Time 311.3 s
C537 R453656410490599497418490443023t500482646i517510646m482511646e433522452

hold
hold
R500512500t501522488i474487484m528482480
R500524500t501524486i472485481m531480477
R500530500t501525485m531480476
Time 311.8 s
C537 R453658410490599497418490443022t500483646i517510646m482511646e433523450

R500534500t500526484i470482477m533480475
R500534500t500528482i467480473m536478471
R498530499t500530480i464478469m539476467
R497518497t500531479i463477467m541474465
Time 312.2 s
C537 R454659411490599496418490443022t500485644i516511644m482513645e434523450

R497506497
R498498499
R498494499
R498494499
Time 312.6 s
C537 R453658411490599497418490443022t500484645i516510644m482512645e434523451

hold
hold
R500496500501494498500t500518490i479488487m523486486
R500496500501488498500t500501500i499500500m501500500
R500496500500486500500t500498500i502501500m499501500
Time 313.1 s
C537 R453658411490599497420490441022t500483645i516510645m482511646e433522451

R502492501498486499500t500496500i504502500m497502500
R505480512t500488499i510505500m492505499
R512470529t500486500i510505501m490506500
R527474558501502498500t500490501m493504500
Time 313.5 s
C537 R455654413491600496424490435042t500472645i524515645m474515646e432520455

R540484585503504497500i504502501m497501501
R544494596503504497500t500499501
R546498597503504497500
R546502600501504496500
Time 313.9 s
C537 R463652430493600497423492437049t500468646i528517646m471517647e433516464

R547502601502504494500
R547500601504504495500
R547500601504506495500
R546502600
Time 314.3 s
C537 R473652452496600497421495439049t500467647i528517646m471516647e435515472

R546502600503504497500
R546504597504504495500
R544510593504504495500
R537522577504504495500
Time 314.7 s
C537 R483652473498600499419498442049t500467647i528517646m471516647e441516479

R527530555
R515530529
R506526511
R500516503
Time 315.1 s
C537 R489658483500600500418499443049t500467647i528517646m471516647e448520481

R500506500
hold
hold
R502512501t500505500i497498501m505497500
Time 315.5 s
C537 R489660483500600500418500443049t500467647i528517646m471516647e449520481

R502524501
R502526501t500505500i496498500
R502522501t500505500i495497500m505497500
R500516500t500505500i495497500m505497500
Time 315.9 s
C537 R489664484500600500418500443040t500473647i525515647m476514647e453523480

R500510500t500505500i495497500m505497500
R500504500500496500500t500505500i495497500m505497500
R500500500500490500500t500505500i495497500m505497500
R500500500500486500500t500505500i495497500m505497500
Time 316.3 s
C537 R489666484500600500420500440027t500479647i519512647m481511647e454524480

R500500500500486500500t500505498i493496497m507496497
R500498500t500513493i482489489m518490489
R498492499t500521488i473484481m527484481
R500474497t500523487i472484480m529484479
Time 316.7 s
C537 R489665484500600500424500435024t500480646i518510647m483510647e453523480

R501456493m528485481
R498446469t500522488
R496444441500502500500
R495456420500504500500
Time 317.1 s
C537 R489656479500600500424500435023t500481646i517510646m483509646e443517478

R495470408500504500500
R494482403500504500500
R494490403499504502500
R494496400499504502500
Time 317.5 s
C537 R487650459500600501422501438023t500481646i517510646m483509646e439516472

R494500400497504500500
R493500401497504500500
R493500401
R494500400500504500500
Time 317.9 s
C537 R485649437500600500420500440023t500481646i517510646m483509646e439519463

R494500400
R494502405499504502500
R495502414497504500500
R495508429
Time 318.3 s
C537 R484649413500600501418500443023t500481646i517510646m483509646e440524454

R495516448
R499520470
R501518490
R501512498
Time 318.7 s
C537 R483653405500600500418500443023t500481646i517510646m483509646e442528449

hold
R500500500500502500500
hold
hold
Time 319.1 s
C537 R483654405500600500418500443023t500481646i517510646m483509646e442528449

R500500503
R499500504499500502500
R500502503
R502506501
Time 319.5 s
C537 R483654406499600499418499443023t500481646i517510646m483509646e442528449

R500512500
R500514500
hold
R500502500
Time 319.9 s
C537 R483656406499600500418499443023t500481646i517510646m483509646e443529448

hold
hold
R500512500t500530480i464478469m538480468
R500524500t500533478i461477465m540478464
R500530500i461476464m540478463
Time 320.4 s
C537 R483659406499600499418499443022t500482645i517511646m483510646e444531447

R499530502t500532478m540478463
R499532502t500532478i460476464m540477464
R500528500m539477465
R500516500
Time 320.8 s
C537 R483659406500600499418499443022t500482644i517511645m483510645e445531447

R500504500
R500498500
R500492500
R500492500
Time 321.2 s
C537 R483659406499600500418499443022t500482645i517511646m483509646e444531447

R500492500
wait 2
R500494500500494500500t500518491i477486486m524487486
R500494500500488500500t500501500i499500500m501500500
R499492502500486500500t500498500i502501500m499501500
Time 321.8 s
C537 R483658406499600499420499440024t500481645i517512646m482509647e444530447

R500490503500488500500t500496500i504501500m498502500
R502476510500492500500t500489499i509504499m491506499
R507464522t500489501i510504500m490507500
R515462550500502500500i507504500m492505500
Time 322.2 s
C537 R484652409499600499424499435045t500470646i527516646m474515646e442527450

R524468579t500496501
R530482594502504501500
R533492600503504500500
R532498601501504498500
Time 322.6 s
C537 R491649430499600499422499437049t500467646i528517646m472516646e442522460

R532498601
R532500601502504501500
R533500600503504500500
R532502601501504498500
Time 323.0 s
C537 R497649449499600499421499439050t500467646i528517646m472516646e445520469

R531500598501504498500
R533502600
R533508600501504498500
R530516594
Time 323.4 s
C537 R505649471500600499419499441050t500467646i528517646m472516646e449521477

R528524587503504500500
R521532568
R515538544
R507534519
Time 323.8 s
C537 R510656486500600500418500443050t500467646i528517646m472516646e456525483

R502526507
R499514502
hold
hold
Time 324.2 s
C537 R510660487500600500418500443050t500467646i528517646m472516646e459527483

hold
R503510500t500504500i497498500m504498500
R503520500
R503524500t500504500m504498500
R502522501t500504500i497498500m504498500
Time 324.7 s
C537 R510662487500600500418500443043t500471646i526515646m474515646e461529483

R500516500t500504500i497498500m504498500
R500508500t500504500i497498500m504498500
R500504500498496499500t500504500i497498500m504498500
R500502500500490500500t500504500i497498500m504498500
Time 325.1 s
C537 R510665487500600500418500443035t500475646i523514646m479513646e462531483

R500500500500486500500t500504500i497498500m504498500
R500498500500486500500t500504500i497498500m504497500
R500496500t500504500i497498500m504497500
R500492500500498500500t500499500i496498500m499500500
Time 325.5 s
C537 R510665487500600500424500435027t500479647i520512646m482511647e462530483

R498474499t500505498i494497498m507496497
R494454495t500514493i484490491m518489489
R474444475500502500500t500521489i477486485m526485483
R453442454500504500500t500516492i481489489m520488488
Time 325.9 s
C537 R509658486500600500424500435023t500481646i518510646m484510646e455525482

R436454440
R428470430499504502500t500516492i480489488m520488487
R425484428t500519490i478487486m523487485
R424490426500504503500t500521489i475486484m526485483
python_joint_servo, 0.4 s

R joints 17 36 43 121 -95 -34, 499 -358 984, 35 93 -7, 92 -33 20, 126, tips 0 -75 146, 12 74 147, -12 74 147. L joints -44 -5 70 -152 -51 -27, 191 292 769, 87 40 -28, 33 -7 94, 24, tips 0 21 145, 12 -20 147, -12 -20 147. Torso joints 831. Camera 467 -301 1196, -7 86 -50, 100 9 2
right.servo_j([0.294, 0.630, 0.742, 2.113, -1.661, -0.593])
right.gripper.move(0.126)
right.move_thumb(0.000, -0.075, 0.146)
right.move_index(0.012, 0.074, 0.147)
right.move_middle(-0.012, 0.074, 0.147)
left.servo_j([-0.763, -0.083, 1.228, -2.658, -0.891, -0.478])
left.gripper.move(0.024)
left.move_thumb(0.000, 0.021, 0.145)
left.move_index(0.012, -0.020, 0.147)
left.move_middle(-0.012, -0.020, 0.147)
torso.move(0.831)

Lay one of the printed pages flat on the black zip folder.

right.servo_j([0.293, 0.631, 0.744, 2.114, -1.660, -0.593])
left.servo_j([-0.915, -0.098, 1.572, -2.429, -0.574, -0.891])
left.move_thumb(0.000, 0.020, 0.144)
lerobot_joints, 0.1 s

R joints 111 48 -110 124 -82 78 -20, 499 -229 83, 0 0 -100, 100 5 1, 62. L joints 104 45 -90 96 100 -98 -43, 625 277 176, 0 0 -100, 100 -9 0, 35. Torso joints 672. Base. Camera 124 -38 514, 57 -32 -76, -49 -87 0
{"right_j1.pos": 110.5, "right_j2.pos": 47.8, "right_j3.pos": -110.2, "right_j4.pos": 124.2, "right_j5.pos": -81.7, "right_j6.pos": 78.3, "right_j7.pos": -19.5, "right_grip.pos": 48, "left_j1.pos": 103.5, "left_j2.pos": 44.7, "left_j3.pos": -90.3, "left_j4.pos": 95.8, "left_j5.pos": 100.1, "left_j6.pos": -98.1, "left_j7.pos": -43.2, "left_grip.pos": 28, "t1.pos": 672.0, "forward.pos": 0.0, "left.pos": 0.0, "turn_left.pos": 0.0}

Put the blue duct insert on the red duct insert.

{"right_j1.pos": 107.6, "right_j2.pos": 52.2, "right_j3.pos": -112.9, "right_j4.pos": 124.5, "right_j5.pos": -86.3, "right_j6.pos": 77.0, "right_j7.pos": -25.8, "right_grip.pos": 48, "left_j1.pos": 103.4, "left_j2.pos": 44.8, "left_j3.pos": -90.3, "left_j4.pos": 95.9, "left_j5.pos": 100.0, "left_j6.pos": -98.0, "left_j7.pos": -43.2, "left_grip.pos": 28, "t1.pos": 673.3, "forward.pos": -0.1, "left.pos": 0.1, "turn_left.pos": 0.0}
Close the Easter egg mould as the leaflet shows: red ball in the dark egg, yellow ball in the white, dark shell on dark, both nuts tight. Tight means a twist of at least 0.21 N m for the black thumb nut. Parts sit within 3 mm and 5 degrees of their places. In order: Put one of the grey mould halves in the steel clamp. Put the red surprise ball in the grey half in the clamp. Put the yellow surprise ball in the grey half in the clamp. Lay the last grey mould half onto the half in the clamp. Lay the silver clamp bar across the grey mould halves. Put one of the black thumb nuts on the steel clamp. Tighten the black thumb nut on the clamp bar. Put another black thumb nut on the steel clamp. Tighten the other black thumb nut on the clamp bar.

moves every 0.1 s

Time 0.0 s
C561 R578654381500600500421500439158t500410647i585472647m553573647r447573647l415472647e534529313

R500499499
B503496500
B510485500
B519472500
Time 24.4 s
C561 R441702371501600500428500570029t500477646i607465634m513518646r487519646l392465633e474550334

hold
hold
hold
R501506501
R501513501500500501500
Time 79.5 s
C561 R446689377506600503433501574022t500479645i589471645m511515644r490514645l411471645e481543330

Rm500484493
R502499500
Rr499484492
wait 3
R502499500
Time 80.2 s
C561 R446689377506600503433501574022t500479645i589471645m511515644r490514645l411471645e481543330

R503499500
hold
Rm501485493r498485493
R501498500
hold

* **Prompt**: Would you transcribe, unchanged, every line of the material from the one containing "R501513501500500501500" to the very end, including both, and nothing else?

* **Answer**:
R501513501500500501500
Time 79.5 s
C561 R446689377506600503433501574022t500479645i589471645m511515644r490514645l411471645e481543330

Rm500484493
R502499500
Rr499484492
wait 3
R502499500
Time 80.2 s
C561 R446689377506600503433501574022t500479645i589471645m511515644r490514645l411471645e481543330

R503499500
hold
Rm501485493r498485493
R501498500
hold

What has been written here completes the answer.